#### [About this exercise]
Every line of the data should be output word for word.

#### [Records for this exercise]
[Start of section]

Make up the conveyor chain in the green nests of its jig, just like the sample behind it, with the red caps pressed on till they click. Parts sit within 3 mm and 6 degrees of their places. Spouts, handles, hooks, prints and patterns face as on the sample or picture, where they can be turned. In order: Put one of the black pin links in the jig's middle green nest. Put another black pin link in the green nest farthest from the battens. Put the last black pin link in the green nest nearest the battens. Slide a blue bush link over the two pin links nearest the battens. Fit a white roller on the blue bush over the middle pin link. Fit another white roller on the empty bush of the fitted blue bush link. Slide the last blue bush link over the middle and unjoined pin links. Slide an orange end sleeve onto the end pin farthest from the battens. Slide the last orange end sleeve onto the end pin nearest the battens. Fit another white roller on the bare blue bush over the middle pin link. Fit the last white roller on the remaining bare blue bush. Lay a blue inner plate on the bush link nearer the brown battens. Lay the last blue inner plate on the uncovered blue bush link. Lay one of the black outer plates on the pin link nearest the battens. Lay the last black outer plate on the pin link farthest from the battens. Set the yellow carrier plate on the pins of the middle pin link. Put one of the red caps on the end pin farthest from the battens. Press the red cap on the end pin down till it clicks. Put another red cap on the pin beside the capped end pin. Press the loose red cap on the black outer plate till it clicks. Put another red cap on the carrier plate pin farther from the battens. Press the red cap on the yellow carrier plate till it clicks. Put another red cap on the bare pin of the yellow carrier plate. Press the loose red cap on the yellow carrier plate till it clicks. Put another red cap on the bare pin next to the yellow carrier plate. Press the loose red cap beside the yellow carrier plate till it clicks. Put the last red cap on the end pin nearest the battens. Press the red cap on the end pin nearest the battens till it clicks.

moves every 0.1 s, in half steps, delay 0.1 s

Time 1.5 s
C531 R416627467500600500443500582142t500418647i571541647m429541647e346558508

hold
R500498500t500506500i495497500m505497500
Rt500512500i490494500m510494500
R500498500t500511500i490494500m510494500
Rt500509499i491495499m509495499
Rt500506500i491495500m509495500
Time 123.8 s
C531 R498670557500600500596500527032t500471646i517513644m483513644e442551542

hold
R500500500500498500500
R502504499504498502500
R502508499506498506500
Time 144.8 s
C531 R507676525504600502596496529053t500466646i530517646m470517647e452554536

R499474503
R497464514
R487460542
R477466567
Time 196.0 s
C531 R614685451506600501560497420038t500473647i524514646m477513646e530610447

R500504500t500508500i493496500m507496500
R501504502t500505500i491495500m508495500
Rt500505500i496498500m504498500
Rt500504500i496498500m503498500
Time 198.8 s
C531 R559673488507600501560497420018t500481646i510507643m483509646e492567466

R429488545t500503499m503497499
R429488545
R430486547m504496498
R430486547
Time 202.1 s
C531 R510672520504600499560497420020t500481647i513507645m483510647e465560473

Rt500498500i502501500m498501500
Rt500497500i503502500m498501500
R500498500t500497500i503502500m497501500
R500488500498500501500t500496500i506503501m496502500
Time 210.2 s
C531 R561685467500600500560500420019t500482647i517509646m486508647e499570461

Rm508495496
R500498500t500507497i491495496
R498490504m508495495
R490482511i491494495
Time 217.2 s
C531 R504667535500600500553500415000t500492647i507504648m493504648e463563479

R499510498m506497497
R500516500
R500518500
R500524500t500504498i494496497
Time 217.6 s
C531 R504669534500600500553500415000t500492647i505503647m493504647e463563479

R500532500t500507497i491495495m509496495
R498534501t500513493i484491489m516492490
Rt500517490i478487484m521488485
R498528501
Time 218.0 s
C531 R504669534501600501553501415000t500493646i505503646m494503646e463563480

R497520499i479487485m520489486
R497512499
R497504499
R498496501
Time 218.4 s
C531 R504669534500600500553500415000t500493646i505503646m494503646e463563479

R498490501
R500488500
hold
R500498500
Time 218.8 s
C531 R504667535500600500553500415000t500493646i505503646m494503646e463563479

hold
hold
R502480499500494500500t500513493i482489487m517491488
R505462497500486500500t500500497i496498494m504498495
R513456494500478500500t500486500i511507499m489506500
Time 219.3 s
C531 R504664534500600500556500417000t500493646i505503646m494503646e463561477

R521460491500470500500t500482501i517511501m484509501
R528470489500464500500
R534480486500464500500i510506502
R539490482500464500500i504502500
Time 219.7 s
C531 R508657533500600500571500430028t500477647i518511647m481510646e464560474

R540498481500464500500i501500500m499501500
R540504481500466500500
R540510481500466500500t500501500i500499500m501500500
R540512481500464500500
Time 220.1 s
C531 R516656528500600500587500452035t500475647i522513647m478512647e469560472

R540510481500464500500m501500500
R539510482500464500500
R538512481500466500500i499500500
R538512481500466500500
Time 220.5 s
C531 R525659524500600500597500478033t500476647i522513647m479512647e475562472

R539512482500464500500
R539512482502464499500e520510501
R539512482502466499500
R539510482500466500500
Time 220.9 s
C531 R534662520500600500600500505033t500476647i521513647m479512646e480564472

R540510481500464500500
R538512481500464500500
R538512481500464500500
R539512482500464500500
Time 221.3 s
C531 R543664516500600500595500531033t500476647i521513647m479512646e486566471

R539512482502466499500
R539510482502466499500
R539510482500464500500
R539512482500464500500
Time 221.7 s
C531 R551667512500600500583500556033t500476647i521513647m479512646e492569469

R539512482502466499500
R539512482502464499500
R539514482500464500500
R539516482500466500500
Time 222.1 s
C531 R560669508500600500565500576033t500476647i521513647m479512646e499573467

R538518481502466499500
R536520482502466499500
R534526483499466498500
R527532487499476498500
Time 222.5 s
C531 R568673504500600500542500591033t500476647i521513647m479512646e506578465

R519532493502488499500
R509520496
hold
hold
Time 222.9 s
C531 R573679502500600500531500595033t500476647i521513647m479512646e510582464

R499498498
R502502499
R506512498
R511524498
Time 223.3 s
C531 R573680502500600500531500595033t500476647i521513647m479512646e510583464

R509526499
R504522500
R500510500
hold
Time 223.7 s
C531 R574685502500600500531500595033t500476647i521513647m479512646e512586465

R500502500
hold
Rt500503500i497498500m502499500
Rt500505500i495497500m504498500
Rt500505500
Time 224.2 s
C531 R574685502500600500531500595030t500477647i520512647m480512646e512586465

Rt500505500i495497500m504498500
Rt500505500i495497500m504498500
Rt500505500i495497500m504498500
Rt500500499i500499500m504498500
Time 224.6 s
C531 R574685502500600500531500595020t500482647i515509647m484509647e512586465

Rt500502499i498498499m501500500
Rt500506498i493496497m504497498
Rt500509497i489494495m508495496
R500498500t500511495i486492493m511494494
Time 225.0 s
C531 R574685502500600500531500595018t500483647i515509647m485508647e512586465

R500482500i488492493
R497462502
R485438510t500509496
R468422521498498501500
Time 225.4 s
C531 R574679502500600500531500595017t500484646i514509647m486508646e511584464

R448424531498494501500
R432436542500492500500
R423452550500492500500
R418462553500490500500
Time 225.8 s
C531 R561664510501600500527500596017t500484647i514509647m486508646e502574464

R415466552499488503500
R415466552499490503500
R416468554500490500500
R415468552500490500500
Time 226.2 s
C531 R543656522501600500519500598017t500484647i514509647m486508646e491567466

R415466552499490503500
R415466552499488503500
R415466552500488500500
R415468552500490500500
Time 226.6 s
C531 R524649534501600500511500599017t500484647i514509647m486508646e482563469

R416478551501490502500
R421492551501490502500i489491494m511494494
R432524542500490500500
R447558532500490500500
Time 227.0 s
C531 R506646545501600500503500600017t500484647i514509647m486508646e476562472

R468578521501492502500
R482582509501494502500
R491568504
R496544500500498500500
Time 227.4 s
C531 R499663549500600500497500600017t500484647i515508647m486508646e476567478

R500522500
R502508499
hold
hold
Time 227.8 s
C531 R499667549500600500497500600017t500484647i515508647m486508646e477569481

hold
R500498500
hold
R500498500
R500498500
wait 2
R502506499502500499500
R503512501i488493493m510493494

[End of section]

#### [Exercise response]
Make up the conveyor chain in the green nests of its jig, just like the sample behind it, with the red caps pressed on till they click. Parts sit within 3 mm and 6 degrees of their places. Spouts, handles, hooks, prints and patterns face as on the sample or picture, where they can be turned. In order: Put one of the black pin links in the jig's middle green nest. Put another black pin link in the green nest farthest from the battens. Put the last black pin link in the green nest nearest the battens. Slide a blue bush link over the two pin links nearest the battens. Fit a white roller on the blue bush over the middle pin link. Fit another white roller on the empty bush of the fitted blue bush link. Slide the last blue bush link over the middle and unjoined pin links. Slide an orange end sleeve onto the end pin farthest from the battens. Slide the last orange end sleeve onto the end pin nearest the battens. Fit another white roller on the bare blue bush over the middle pin link. Fit the last white roller on the remaining bare blue bush. Lay a blue inner plate on the bush link nearer the brown battens. Lay the last blue inner plate on the uncovered blue bush link. Lay one of the black outer plates on the pin link nearest the battens. Lay the last black outer plate on the pin link farthest from the battens. Set the yellow carrier plate on the pins of the middle pin link. Put one of the red caps on the end pin farthest from the battens. Press the red cap on the end pin down till it clicks. Put another red cap on the pin beside the capped end pin. Press the loose red cap on the black outer plate till it clicks. Put another red cap on the carrier plate pin farther from the battens. Press the red cap on the yellow carrier plate till it clicks. Put another red cap on the bare pin of the yellow carrier plate. Press the loose red cap on the yellow carrier plate till it clicks. Put another red cap on the bare pin next to the yellow carrier plate. Press the loose red cap beside the yellow carrier plate till it clicks. Put the last red cap on the end pin nearest the battens. Press the red cap on the end pin nearest the battens till it clicks.

moves every 0.1 s, in half steps, delay 0.1 s

Time 1.5 s
C531 R416627467500600500443500582142t500418647i571541647m429541647e346558508

hold
R500498500t500506500i495497500m505497500
Rt500512500i490494500m510494500
R500498500t500511500i490494500m510494500
Rt500509499i491495499m509495499
Rt500506500i491495500m509495500
Time 123.8 s
C531 R498670557500600500596500527032t500471646i517513644m483513644e442551542

hold
R500500500500498500500
R502504499504498502500
R502508499506498506500
Time 144.8 s
C531 R507676525504600502596496529053t500466646i530517646m470517647e452554536

R499474503
R497464514
R487460542
R477466567
Time 196.0 s
C531 R614685451506600501560497420038t500473647i524514646m477513646e530610447

R500504500t500508500i493496500m507496500
R501504502t500505500i491495500m508495500
Rt500505500i496498500m504498500
Rt500504500i496498500m503498500
Time 198.8 s
C531 R559673488507600501560497420018t500481646i510507643m483509646e492567466

R429488545t500503499m503497499
R429488545
R430486547m504496498
R430486547
Time 202.1 s
C531 R510672520504600499560497420020t500481647i513507645m483510647e465560473

Rt500498500i502501500m498501500
Rt500497500i503502500m498501500
R500498500t500497500i503502500m497501500
R500488500498500501500t500496500i506503501m496502500
Time 210.2 s
C531 R561685467500600500560500420019t500482647i517509646m486508647e499570461

Rm508495496
R500498500t500507497i491495496
R498490504m508495495
R490482511i491494495
Time 217.2 s
C531 R504667535500600500553500415000t500492647i507504648m493504648e463563479

R499510498m506497497
R500516500
R500518500
R500524500t500504498i494496497
Time 217.6 s
C531 R504669534500600500553500415000t500492647i505503647m493504647e463563479

R500532500t500507497i491495495m509496495
R498534501t500513493i484491489m516492490
Rt500517490i478487484m521488485
R498528501
Time 218.0 s
C531 R504669534501600501553501415000t500493646i505503646m494503646e463563480

R497520499i479487485m520489486
R497512499
R497504499
R498496501
Time 218.4 s
C531 R504669534500600500553500415000t500493646i505503646m494503646e463563479

R498490501
R500488500
hold
R500498500
Time 218.8 s
C531 R504667535500600500553500415000t500493646i505503646m494503646e463563479

hold
hold
R502480499500494500500t500513493i482489487m517491488
R505462497500486500500t500500497i496498494m504498495
R513456494500478500500t500486500i511507499m489506500
Time 219.3 s
C531 R504664534500600500556500417000t500493646i505503646m494503646e463561477

R521460491500470500500t500482501i517511501m484509501
R528470489500464500500
R534480486500464500500i510506502
R539490482500464500500i504502500
Time 219.7 s
C531 R508657533500600500571500430028t500477647i518511647m481510646e464560474

R540498481500464500500i501500500m499501500
R540504481500466500500
R540510481500466500500t500501500i500499500m501500500
R540512481500464500500
Time 220.1 s
C531 R516656528500600500587500452035t500475647i522513647m478512647e469560472

R540510481500464500500m501500500
R539510482500464500500
R538512481500466500500i499500500
R538512481500466500500
Time 220.5 s
C531 R525659524500600500597500478033t500476647i522513647m479512647e475562472

R539512482500464500500
R539512482502464499500e520510501
R539512482502466499500
R539510482500466500500
Time 220.9 s
C531 R534662520500600500600500505033t500476647i521513647m479512646e480564472

R540510481500464500500
R538512481500464500500
R538512481500464500500
R539512482500464500500
Time 221.3 s
C531 R543664516500600500595500531033t500476647i521513647m479512646e486566471

R539512482502466499500
R539510482502466499500
R539510482500464500500
R539512482500464500500
Time 221.7 s
C531 R551667512500600500583500556033t500476647i521513647m479512646e492569469

R539512482502466499500
R539512482502464499500
R539514482500464500500
R539516482500466500500
Time 222.1 s
C531 R560669508500600500565500576033t500476647i521513647m479512646e499573467

R538518481502466499500
R536520482502466499500
R534526483499466498500
R527532487499476498500
Time 222.5 s
C531 R568673504500600500542500591033t500476647i521513647m479512646e506578465

R519532493502488499500
R509520496
hold
hold
Time 222.9 s
C531 R573679502500600500531500595033t500476647i521513647m479512646e510582464

R499498498
R502502499
R506512498
R511524498
Time 223.3 s
C531 R573680502500600500531500595033t500476647i521513647m479512646e510583464

R509526499
R504522500
R500510500
hold
Time 223.7 s
C531 R574685502500600500531500595033t500476647i521513647m479512646e512586465

R500502500
hold
Rt500503500i497498500m502499500
Rt500505500i495497500m504498500
Rt500505500
Time 224.2 s
C531 R574685502500600500531500595030t500477647i520512647m480512646e512586465

Rt500505500i495497500m504498500
Rt500505500i495497500m504498500
Rt500505500i495497500m504498500
Rt500500499i500499500m504498500
Time 224.6 s
C531 R574685502500600500531500595020t500482647i515509647m484509647e512586465

Rt500502499i498498499m501500500
Rt500506498i493496497m504497498
Rt500509497i489494495m508495496
R500498500t500511495i486492493m511494494
Time 225.0 s
C531 R574685502500600500531500595018t500483647i515509647m485508647e512586465

R500482500i488492493
R497462502
R485438510t500509496
R468422521498498501500
Time 225.4 s
C531 R574679502500600500531500595017t500484646i514509647m486508646e511584464

R448424531498494501500
R432436542500492500500
R423452550500492500500
R418462553500490500500
Time 225.8 s
C531 R561664510501600500527500596017t500484647i514509647m486508646e502574464

R415466552499488503500
R415466552499490503500
R416468554500490500500
R415468552500490500500
Time 226.2 s
C531 R543656522501600500519500598017t500484647i514509647m486508646e491567466

R415466552499490503500
R415466552499488503500
R415466552500488500500
R415468552500490500500
Time 226.6 s
C531 R524649534501600500511500599017t500484647i514509647m486508646e482563469

R416478551501490502500
R421492551501490502500i489491494m511494494
R432524542500490500500
R447558532500490500500
Time 227.0 s
C531 R506646545501600500503500600017t500484647i514509647m486508646e476562472

R468578521501492502500
R482582509501494502500
R491568504
R496544500500498500500
Time 227.4 s
C531 R499663549500600500497500600017t500484647i515508647m486508646e476567478

R500522500
R502508499
hold
hold
Time 227.8 s
C531 R499667549500600500497500600017t500484647i515508647m486508646e477569481

hold
R500498500
hold
R500498500
R500498500
wait 2
R502506499502500499500
R503512501i488493493m510493494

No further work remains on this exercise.